What Ever Happened to the Stolen Southampton Time Capsule?
In 1990, I got a call from Roy Wines, the mayor of Southampton, asking that I bring a copy of Dan’s Papers to his office. It didn’t matter what copy it was. The village was celebrating its 350th anniversary, and they were going to bury a time capsule. It would contain memorabilia from the current era. And it had been decided that a copy of Dan’s Papers should be included.
The capsule would be buried on the eastern shore of Old Town Pond in Southampton, right where Old Town Road meets the entrance to the Murray Compound. And it would be left there until 2040, when people could see what we were doing back in 1990 by digging it up.
I was quite pleased by this. At the time, Dan’s Papers was still a pretty new addition to the community. And since we often wrote very offbeat stuff, it was good to see we were now an acceptable part of the Hamptons scene. Yay, us.
So that’s what happened. The time capsule was lowered 6 feet down into a hole at a ceremony on July 1. With the hole backfilled with the dirt dug to make it, a giant boulder was then rolled into place on top. And that was that. On the boulder, a bronze plaque read: “1990 Time Capsule Buried Here. Not to Be Opened Until 2040.”
And the Dan’s Papers? At first, I thought it should be the patriotic series of three consecutive issues reporting on how the Hamptons became an independent country. “War Declared” was the front page headline the first week. “Battle Rages” headlined the second. “America Surrenders” was the third. I liked writing this.
These issues were published in the first week of July 1976, our part in celebrating the 200th anniversary of the United States of America. The U.S. had surrendered that third week, after their soldiers, massing along the western shore of the Shinnecock Canal, were sent fleeing by Bridgehampton farmers firing potato bazookas at them from the eastern shore, sending a whole hail of potatoes into their ranks.
That would be in keeping with the patriotic experience of the time capsule, but it appeared in 1976, not 1990. So, instead, I donated an issue that featured more contemporary stories. There was stuff about real estate prices, the Shinnecock Nation burial grounds, and the Plum Island Animal Disease Center off Orient Point. But also I chose it because, learning of the time capsule, I’d written a letter to the people of 2040. In it, I mentioned the Industrial Revolution, the flights to the moon, then global warming, traffic jams and endangered species.
“Anyway, come visit me,” I concluded. “I’m 101 years old now. I’ve very likely forgotten that I’ve written this little letter and no doubt, as I’m escorted by my beautiful young wife down the ramp of my private jet to the runway there at Suffolk County’s Francis S. Gabreski Airport in Westhampton, having just returned from the international conference I chaired in Paris, I would no doubt be genuinely amused to read what I had to say back in 1990.”

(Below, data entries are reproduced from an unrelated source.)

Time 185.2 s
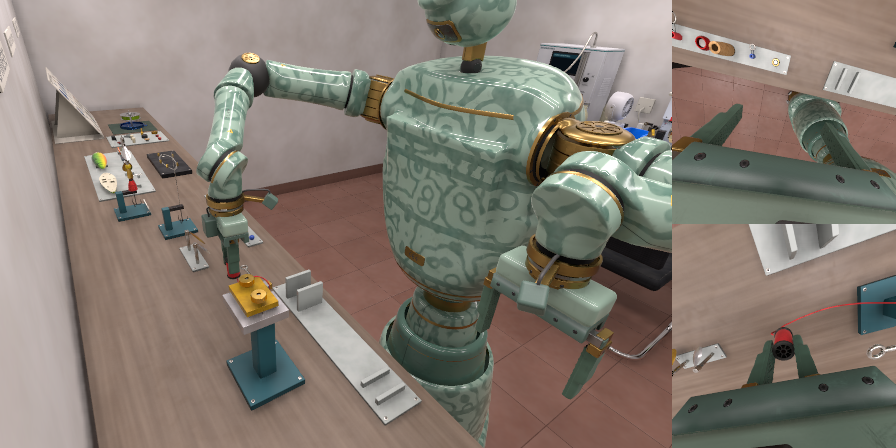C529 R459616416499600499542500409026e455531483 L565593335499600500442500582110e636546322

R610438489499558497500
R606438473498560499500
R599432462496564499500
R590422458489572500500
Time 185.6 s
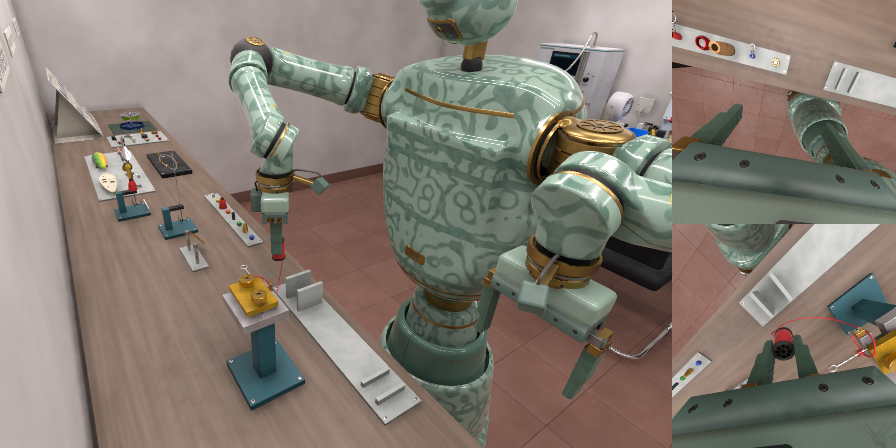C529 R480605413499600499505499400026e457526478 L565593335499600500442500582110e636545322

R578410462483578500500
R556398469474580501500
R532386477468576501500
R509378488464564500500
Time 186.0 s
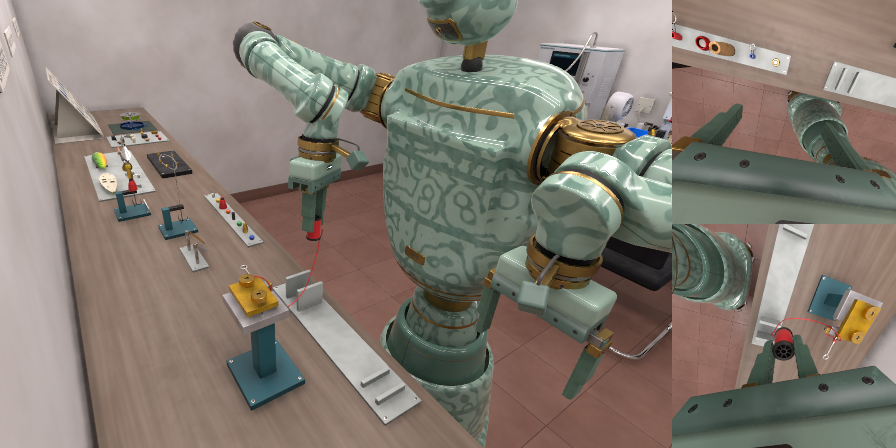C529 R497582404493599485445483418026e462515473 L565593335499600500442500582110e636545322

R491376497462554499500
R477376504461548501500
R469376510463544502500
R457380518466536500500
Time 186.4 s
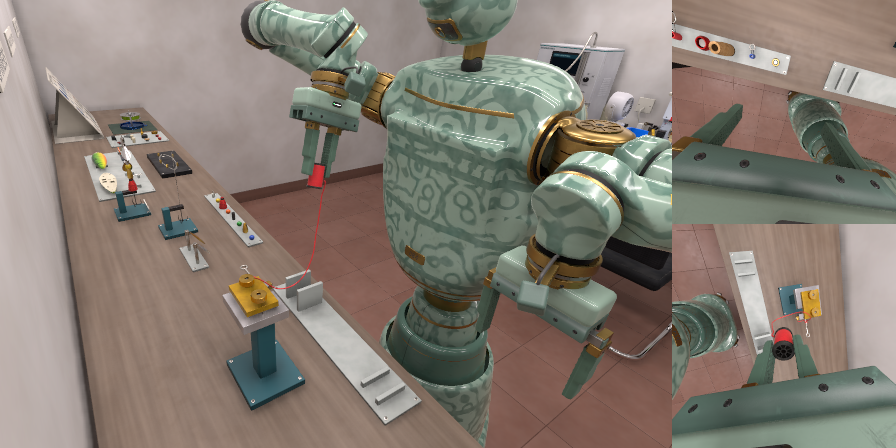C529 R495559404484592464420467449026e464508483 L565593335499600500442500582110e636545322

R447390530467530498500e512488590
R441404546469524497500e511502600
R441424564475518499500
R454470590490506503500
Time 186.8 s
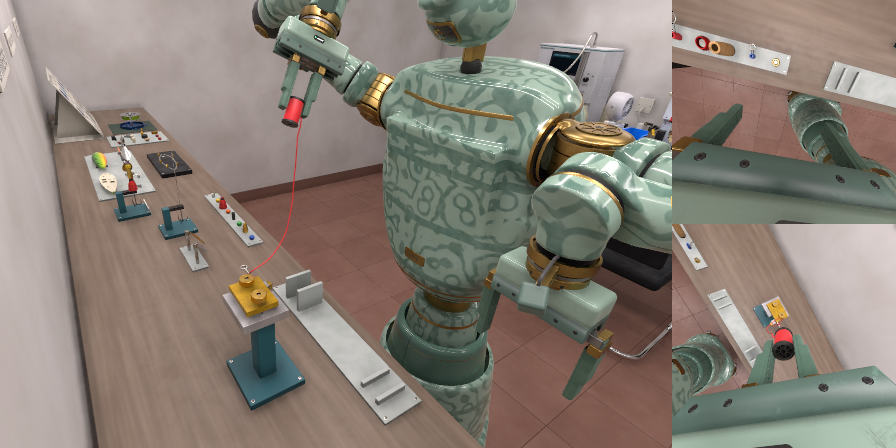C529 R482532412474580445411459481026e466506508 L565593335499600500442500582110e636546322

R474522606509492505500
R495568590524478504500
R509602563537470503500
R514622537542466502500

Eight months later, however, a woman who lived across from where the capsule was buried called Village Hall to report trouble. The boulder had been moved. And next to it was a huge pile of dirt.
Thomas Rewinski, who was at that time the town ordinance inspector, drove down to the pond. He found that someone had moved the boulder, dug up the capsule — a 6-foot-long aluminum object — broke it open, made off with everything in it, then threw it, empty, into the bushes nearby. Rewinski took the capsule back to the office, then returned with an earth mover, and carried off the boulder with the plaque to the Building Department in Hampton Bays. An investigation ensued. But nothing ever came of it.
In the months that followed, I often wondered why anybody would do such a thing. They’d gone to a lot of trouble.
Perhaps, I thought, the perp had thought something in the capsule might embarrass or harm him — even if it wasn’t opened until 50 years later. Or maybe it was teenagers. But teenagers would have taken off with the aluminum capsule with the stuff in it, then left it off empty somewhere. Well, with the plaque on it, maybe it was just too tempting for somebody coming by it every day. Hey. Don’t do it.